What began as an oral history of Tony Kushner's epic Broadway drama Angels in America will be published in book form by Houghton Mifflin Harcourt, it was announced today.
Authors Isaac Butler and Dan Kois will expand their history, The World Only Spins Forward, which was originally published online at Slate.com in June. Benjamin Hyman will be the editor, with a target publication date sometime in 2018, the 25th anniversary of the original Broadway production of the first part of Angels in America, titled Millennium Approaches. Part One won both the Tony Award for Best Play and the Pulitzer Prize. Part Two, Perestroika, won the Tony for Best Play the following year, the only play ever win consecutive Tony Awards.

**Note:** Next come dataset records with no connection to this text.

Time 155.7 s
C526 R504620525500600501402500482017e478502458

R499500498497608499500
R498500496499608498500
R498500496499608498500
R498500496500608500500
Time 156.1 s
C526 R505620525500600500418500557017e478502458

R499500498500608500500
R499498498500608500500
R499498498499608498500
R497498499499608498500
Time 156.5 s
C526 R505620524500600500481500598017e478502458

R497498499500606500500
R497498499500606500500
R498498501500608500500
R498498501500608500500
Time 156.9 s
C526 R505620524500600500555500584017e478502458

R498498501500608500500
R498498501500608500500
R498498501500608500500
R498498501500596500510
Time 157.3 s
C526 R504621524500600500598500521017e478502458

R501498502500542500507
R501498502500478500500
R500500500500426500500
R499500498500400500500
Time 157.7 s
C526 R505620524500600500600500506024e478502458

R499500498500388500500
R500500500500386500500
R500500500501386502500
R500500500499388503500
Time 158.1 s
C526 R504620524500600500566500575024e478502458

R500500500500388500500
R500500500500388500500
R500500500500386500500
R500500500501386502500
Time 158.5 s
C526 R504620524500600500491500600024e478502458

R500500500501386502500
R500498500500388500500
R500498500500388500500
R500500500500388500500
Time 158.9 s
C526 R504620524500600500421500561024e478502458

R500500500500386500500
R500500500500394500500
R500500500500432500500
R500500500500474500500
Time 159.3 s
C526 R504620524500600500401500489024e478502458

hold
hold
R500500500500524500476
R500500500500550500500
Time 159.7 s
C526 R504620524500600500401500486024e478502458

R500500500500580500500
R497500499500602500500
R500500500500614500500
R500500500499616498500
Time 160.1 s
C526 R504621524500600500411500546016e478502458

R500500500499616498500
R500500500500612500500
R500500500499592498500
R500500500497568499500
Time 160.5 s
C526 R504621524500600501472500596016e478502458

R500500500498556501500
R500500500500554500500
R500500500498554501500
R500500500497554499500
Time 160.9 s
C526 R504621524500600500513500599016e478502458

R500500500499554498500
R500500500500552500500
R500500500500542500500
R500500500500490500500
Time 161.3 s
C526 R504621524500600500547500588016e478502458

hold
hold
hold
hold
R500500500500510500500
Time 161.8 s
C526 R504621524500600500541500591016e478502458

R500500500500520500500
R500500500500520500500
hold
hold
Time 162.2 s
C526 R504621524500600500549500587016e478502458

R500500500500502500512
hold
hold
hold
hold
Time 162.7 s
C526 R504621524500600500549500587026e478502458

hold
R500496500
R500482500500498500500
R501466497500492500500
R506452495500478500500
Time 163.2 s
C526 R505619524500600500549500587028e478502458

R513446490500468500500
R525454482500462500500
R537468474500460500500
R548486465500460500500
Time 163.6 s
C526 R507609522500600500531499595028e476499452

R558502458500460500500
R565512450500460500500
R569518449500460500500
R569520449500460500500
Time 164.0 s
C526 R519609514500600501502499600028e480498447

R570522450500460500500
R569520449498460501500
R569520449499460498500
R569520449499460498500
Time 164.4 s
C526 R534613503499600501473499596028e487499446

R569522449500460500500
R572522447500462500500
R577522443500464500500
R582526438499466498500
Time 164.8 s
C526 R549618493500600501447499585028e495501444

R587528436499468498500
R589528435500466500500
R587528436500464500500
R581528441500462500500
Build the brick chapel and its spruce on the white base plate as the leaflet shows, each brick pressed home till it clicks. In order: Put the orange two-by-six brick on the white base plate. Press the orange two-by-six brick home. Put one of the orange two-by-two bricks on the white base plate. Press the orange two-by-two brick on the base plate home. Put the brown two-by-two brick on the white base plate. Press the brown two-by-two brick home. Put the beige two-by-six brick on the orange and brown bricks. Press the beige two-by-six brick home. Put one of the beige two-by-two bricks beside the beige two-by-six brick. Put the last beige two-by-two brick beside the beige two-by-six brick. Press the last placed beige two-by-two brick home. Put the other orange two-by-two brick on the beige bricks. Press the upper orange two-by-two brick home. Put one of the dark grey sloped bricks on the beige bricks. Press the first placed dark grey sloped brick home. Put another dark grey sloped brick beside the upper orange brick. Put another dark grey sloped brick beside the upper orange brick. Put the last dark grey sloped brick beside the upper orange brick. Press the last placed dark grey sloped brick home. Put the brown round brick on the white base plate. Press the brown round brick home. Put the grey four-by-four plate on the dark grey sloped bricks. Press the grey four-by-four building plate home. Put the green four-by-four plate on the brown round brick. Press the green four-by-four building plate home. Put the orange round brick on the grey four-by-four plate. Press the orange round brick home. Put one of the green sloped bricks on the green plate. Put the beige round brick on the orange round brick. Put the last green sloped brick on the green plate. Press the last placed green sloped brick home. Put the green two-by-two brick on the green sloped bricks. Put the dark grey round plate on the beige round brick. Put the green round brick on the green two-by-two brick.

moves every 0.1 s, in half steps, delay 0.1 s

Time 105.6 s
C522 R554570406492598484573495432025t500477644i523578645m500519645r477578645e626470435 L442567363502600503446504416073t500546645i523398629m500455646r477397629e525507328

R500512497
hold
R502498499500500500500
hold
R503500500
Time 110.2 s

The play explores battles on earth and in heaven.
Butler told Playbill.com, ”The original draft of the Slate cover story that Dan and I put together was about three times the length of what people have read. Just to give a few examples, we'll be delving into Ivo Van Hove's radical reimagining of the show, exploring the Signature [Theatre] production, greatly expanding the section on the two UK productions, covering the National revival next year, and exploring two particularly controversial productions (one in North Carolina, one in Washington, D.C.) that got swept up in the culture wars of the 1990s.
Beyond all of this, we're very excited to broaden the scope of the piece a bit and to use Angels in America as a lens for exploring its time and its political and cultural context. I teach Angels, and, while my students love it, they don't always really understand what it meant to be a leftist under Reagan, or what AIDS meant pre-AZT. We're really looking forward to bringing that context to life through the vibrant voices of the people who lived through it.“
Butler said the oral history was the idea of his partner, Slate culture editor Dan Kois. “He'd always wanted to write about Angels, and, when the anniversary of the Eureka production loomed on the horizon, he realized he had a news hook that he could use for the article,” Butler said. “He brought me on board very early on (right before he did the first interview) when he realized what a mammoth undertaking the project would be. Little did he know that Angels in America is absolutely essential to my own life story and my own vision of what theater could be. It totally changed my life. Since then it's been a really really rich collaboration between us both.”
Butler, who works mainly work as a director, staged his own Real Enemies for the 2015 Next Wave Festival, written in collaboration with composer Darcy James Argue and the video designer Peter Nigrini. He's currently directing Mike Daisey's monologue The Trump Card, being presented at Woolly Mammoth in Washington, D.C., and at Joe's Pub in New York this summer.